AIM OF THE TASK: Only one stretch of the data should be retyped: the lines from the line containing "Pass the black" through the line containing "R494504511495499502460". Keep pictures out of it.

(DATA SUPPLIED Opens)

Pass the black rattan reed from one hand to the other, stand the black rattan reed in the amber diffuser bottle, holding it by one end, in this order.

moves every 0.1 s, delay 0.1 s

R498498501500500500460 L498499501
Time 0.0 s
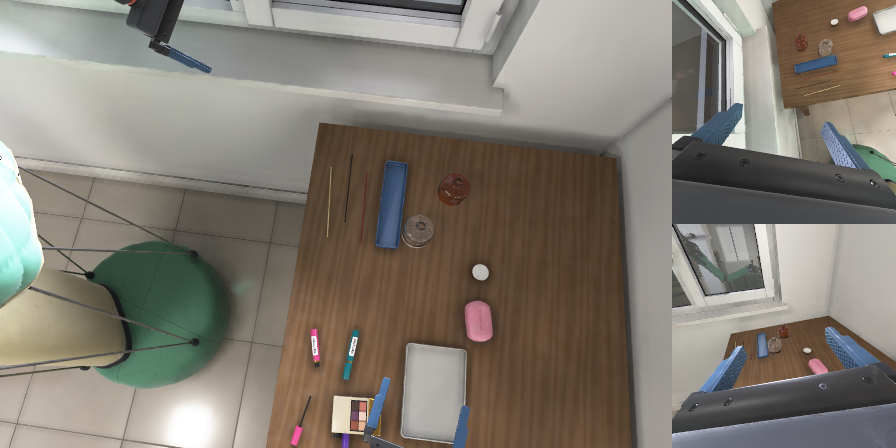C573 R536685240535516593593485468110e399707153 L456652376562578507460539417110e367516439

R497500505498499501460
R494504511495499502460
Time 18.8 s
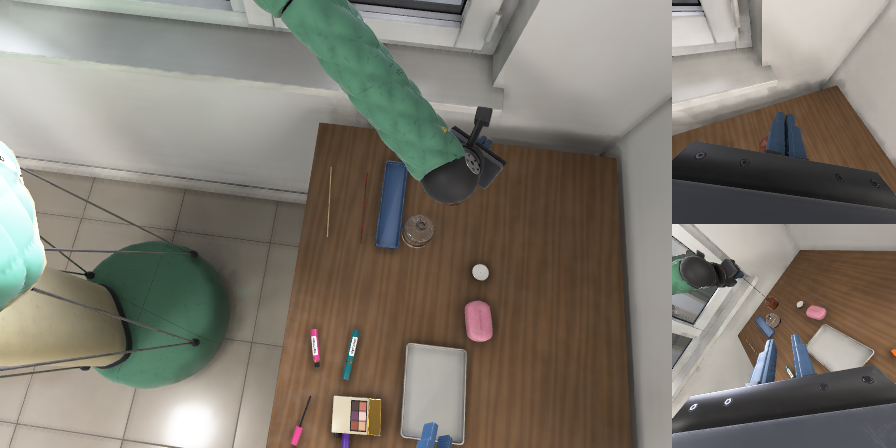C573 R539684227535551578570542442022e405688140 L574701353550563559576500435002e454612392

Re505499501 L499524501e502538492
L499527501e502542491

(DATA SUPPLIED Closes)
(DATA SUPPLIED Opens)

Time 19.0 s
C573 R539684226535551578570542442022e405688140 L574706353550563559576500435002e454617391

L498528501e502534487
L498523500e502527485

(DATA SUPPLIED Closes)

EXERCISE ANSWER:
Pass the black rattan reed from one hand to the other, stand the black rattan reed in the amber diffuser bottle, holding it by one end, in this order.

moves every 0.1 s, delay 0.1 s

R498498501500500500460 L498499501
Time 0.0 s
C573 R536685240535516593593485468110e399707153 L456652376562578507460539417110e367516439

R497500505498499501460
R494504511495499502460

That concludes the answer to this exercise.